Edition: February 2006



San Diego Biotechs Do
Their Part For The Heart


Research and development companies join
the fight against cardiovascular disease








Brian Farmer, director of corporate development for NovaCardia Inc., says his company finds an interesting drug and builds a team around it. (photo/alandeckerphoto.com)

The American Heart Association reports one in three adults has some form of cardiovascular disease. Since 1900, with the exception of 1918, this disease annually has been the No. 1 killer in the United States. Nearly 2,500 Americans die of cardiovascular disease each day, an average of one every 35 seconds. Heart disease claims more lives each year than the next four leading causes of death combined: cancer, chronic lower respiratory diseases, accidents, and diabetes mellitus. If all forms of CVD were eliminated, life expectancy would rise by almost seven years.

Annual expenditures for heart failure approach $25.8 billion. The Heart Association reports that heart attack strikes some 865,000 Americans each year and 550,000 new cases are reported annually. In 2003, an estimated 7 million inpatient CVD operations and procedures were performed in the United States.

Doing their part to fight the disease are San Diego research and development companies. One is NovaCardia Inc. “We are a very, very small pharmaceutical company,” says Brian Farmer, director of corporate development. “We find an interesting drug and build a team around it.” NovaCardia is a 3-year-old private firm that buys drugs from big pharmas midway through clinical trials and takes them to market. In the works is KW-3902, indicated for congestive heart failure. The drug was purchased from a Japanese company developing it for oncology reasons. Rendered obsolete by a new cancer drug, KW-3902 was sold.

KW-3902 successfully completed Phase II trials and proven that it protects the kidneys during treatment for heart failure.
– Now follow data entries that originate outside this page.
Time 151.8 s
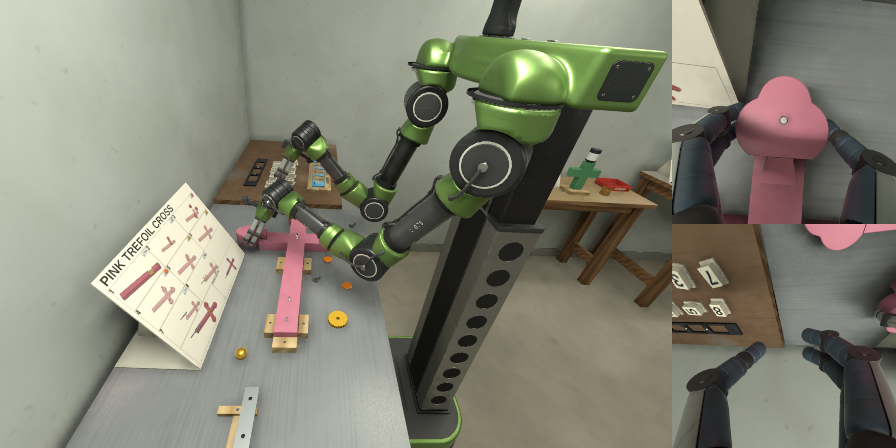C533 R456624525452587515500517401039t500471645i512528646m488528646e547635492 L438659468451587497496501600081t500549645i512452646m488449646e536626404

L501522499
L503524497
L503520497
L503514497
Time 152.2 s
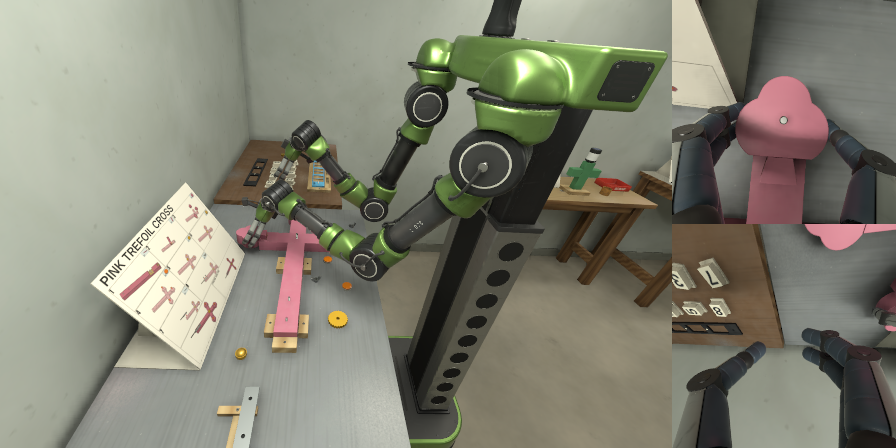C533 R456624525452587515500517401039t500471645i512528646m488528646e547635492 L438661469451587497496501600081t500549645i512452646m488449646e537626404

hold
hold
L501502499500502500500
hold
It will shortly begin Phase III trials. NovaCardia also is in the process of bringing in additional products to treat other cardiovascular ailments.

“We’re not Pfizer or Merck, that’s for sure,” Farmer says. “But that’s why it’s so exciting (to be so close to receiving FDA approval). Phase II is an important stage; that’s where you get an idea if the drug will work or not. That’s a big pivotal point. Then stage three, especially for a small company to have a drug in a market as big as heart failure.”

San Diego is known for its biotech companies, many of them in the early stages of pharmaceutical testing. Farmer says this isn’t the sort of work NovaCardia is after: “It takes so long to get it to market.”

Joining The Fight Early





Ken Buechler, president, chief scientific officer and co-founder of Biosite Inc., says patients will have better outcomes and lives will be saved by more accurate and rapid diagnosis.

Fighting against heart disease at the onset is Biosite Inc., a diagnostic company that specializes in the rapid diagnosis of life-threatening conditions. “We believe patients will have better outcomes and lives will be saved by more accurate and rapid diagnosis,” says Ken Buechler, president, chief scientific officer and co-founder of Biosite. “If a diagnosis is accurate and rapid, a patient can be treated more quickly. And it seems somewhat obvious that if the patient is treated more quickly, they will have a better outcome.”

Biosite has developed a meter, an instrument the size of a telephone, that measures multiple proteins simultaneously in the blood or urine to determine if the patient has had a heart attack or to determine what stage of heart disease the patient is in. “What this allows us to do much better than our competition is cover a wider range of the etiology of the disease as well as follow how the disease changes with time and changes with severity,” Buechler says.

As for the competition, Buechler says there are other diagnostic companies in San Diego but they don’t specifically work on these types of tests that provide results quickly to emergency physicians for these life-threatening diseases. More quickly disposing of patients from the emergency department, coming to a quicker conclusion or answer as to what the patient has, would help reduce crowding in the ER.